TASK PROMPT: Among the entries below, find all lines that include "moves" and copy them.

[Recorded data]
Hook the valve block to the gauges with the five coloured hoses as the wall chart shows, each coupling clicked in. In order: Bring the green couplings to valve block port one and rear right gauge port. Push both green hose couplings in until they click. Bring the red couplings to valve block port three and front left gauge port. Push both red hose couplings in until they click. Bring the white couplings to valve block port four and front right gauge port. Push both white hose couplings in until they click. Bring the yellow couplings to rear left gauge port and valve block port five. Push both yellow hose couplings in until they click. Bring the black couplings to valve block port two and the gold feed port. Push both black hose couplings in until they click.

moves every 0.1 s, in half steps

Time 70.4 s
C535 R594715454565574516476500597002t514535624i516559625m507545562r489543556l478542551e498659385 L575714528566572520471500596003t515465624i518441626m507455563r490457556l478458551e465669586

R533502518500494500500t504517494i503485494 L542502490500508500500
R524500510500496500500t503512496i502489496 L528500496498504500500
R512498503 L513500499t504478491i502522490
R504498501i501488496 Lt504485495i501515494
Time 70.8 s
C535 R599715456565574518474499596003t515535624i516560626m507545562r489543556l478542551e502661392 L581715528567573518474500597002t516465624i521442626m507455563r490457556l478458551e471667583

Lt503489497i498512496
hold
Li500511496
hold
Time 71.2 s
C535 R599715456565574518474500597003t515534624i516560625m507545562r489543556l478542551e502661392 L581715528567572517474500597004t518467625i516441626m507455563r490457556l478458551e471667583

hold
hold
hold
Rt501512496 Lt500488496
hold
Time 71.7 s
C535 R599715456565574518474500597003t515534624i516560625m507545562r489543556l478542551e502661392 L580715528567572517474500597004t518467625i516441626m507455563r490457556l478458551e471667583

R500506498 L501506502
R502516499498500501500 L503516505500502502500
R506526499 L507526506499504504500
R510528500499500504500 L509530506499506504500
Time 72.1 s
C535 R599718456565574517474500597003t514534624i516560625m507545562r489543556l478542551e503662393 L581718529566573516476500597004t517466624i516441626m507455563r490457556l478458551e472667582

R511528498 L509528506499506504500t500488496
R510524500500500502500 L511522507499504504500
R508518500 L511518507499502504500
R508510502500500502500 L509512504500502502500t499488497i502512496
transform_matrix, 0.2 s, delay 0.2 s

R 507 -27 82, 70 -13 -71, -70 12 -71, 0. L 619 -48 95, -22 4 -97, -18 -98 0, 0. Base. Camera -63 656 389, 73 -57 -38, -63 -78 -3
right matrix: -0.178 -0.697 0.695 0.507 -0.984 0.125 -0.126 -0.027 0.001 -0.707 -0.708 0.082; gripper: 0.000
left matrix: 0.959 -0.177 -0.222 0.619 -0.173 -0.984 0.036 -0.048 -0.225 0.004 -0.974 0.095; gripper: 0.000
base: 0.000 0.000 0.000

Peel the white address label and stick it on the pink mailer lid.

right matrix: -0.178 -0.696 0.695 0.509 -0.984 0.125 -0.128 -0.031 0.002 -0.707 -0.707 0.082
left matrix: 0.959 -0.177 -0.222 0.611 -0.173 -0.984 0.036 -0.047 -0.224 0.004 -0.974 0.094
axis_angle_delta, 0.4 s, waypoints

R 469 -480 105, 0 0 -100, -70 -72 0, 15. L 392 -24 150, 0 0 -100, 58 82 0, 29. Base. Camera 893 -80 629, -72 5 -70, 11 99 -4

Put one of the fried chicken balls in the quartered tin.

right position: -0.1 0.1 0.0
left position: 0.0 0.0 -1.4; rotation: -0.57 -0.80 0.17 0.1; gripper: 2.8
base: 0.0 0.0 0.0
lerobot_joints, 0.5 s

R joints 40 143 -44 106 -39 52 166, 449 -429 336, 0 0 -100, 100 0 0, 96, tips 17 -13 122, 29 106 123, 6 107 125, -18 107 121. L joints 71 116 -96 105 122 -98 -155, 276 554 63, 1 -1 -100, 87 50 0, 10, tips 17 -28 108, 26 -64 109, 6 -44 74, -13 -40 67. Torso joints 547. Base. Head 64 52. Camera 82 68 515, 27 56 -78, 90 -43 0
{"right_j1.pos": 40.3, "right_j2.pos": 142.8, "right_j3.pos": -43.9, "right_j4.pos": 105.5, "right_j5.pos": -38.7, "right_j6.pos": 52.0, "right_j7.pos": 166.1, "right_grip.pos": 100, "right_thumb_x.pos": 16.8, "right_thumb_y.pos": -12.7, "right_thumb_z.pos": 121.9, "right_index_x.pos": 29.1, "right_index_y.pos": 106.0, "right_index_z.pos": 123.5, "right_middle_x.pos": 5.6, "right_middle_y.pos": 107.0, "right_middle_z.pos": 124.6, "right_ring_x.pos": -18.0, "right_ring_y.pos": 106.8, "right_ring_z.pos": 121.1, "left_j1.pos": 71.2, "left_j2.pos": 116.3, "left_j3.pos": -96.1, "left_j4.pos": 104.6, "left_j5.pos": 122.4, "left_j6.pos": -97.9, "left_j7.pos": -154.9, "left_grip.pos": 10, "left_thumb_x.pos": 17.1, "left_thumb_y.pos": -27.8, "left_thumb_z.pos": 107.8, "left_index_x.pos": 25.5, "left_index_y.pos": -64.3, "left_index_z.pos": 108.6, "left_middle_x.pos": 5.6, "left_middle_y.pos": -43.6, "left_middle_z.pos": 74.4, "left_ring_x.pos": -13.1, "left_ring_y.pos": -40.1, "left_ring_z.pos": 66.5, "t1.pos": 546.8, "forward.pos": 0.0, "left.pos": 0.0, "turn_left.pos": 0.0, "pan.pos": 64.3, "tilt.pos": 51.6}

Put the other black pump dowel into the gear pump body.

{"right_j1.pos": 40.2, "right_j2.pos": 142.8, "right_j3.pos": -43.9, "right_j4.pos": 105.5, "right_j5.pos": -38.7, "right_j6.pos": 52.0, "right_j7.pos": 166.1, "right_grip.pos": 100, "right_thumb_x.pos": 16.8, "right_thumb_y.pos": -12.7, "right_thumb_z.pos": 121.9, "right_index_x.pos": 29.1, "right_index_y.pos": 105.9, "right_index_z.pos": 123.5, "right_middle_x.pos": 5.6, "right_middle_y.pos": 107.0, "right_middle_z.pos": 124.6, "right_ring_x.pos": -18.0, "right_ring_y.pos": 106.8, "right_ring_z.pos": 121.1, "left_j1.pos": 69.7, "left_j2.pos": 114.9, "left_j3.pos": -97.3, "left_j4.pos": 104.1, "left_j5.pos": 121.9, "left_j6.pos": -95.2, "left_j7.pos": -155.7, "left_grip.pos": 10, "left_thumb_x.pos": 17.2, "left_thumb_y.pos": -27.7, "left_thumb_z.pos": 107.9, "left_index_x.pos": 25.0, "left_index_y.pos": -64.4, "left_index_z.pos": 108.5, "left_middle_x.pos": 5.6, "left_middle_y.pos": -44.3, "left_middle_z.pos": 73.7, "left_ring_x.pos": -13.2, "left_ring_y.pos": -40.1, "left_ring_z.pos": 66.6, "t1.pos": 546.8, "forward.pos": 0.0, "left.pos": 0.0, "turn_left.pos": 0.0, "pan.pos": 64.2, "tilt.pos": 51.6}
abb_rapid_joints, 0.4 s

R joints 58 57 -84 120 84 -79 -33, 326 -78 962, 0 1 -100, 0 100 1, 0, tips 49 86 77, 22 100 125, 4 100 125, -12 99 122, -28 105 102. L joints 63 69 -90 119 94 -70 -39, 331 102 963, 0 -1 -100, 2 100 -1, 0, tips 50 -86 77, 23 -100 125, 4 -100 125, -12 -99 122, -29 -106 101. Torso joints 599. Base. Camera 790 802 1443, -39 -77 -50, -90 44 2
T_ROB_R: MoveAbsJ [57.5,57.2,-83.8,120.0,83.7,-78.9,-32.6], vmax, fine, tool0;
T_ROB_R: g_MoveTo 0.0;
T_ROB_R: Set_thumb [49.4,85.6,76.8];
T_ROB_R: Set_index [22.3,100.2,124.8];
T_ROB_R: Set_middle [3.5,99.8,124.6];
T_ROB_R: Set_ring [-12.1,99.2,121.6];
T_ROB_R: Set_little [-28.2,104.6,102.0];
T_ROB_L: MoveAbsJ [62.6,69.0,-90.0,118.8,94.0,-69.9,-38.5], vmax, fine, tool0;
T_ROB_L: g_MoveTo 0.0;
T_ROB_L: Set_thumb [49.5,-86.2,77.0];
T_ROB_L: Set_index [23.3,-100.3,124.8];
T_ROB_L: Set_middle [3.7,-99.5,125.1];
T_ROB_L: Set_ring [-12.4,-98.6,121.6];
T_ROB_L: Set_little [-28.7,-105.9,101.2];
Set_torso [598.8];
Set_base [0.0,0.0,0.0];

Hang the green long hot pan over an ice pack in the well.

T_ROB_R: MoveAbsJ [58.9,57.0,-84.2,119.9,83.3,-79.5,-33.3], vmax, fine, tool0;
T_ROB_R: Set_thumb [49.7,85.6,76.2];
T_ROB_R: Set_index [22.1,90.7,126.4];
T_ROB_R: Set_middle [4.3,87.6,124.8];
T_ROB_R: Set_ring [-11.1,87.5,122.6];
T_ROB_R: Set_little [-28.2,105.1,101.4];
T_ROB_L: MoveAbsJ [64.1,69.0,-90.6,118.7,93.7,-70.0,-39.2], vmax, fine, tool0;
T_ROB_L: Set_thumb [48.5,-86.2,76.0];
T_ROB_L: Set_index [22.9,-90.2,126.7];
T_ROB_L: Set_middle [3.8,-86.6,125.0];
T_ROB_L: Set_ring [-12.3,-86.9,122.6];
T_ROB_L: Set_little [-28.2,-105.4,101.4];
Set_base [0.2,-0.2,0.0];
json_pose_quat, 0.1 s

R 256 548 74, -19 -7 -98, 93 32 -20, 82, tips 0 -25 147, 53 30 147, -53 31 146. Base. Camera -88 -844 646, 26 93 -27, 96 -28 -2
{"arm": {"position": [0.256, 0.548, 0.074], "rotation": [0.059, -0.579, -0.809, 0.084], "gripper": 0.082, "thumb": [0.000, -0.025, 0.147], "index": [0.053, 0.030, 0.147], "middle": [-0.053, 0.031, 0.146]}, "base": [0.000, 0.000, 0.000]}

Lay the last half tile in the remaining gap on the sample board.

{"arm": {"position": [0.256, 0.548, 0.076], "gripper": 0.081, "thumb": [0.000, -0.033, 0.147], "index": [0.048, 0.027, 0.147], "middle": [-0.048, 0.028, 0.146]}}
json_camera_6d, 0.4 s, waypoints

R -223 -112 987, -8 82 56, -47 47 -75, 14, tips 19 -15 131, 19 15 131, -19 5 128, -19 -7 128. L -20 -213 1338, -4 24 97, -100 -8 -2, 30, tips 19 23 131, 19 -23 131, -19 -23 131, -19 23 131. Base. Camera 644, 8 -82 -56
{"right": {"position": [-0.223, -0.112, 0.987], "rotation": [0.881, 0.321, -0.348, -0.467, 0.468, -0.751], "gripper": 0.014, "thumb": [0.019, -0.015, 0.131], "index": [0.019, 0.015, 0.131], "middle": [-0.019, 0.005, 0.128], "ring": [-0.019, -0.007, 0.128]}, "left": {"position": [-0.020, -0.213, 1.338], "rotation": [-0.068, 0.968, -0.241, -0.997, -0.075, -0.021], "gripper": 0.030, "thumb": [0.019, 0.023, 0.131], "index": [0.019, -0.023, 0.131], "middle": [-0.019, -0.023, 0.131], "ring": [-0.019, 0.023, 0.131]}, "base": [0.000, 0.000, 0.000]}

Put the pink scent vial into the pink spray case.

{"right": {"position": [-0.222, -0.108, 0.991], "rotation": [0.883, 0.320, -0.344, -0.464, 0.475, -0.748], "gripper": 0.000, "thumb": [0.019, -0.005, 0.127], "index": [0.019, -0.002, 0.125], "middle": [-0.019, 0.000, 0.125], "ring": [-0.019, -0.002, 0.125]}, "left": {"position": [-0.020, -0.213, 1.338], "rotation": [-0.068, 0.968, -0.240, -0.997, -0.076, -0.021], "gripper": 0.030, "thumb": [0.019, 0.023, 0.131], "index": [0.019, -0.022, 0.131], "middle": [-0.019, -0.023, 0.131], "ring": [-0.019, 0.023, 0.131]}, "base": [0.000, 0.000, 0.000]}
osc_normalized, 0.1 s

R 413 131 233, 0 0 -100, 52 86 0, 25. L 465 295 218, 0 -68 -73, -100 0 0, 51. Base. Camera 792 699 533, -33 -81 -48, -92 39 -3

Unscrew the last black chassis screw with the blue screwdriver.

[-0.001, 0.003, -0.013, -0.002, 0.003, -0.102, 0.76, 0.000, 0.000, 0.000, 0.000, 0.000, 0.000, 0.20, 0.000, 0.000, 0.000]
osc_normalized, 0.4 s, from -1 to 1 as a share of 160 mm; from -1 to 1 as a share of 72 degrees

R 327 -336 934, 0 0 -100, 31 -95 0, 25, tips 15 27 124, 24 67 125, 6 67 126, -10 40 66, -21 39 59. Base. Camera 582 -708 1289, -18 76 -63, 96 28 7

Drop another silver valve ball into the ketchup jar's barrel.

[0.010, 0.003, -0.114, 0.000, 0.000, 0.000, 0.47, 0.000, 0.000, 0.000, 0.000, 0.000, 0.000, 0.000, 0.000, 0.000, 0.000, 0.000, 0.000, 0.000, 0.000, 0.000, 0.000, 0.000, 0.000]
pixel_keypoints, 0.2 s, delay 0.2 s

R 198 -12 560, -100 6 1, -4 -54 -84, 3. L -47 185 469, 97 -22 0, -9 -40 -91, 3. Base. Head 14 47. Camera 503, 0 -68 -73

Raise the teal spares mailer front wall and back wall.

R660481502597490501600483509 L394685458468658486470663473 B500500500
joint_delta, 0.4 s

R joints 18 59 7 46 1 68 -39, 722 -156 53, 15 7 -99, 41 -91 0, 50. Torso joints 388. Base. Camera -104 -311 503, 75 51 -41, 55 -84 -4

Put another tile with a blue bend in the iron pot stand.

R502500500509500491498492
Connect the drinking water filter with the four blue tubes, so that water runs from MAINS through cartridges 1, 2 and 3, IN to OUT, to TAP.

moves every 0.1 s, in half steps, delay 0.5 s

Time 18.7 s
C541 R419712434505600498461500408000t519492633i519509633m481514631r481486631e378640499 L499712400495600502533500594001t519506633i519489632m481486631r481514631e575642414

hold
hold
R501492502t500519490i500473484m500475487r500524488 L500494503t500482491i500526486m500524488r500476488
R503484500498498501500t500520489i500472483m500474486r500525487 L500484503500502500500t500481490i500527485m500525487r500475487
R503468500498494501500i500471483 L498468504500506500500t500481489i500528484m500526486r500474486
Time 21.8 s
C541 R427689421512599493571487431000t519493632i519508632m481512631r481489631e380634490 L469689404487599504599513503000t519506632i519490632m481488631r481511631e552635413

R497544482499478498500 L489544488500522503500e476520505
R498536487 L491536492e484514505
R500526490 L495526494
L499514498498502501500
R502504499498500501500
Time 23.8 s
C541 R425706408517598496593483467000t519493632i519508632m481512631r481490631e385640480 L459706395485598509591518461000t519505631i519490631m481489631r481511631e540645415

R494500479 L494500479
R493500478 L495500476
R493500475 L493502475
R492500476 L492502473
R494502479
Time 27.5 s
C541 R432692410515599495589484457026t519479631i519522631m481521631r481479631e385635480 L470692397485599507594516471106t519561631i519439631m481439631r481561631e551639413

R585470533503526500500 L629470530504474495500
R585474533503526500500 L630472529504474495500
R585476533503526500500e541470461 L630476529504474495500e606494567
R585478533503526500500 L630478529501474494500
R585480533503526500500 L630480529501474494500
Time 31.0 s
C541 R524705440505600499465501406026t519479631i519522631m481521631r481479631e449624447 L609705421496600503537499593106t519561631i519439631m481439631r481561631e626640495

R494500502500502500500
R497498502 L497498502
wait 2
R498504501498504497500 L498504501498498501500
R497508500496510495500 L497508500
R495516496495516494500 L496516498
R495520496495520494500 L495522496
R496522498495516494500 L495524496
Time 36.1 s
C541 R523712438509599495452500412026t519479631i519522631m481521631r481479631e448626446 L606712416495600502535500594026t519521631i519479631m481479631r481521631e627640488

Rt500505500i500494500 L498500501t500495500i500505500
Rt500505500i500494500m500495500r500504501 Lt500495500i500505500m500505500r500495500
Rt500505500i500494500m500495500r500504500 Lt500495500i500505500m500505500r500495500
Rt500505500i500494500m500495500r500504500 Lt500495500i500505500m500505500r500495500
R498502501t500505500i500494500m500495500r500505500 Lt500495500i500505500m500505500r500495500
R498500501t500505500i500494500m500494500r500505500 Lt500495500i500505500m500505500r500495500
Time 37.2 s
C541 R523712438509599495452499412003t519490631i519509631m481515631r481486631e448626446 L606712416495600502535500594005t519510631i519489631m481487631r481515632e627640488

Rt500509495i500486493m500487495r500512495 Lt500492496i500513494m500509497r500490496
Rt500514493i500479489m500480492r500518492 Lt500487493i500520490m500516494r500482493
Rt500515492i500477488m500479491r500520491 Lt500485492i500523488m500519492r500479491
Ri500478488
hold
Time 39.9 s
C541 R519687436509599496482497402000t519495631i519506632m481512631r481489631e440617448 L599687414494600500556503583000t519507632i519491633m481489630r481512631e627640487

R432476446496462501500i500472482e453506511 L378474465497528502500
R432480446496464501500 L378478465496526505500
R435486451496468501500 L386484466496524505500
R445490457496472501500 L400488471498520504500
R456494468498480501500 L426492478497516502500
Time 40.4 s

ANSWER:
moves every 0.1 s, in half steps
moves every 0.1 s, in half steps, delay 0.5 s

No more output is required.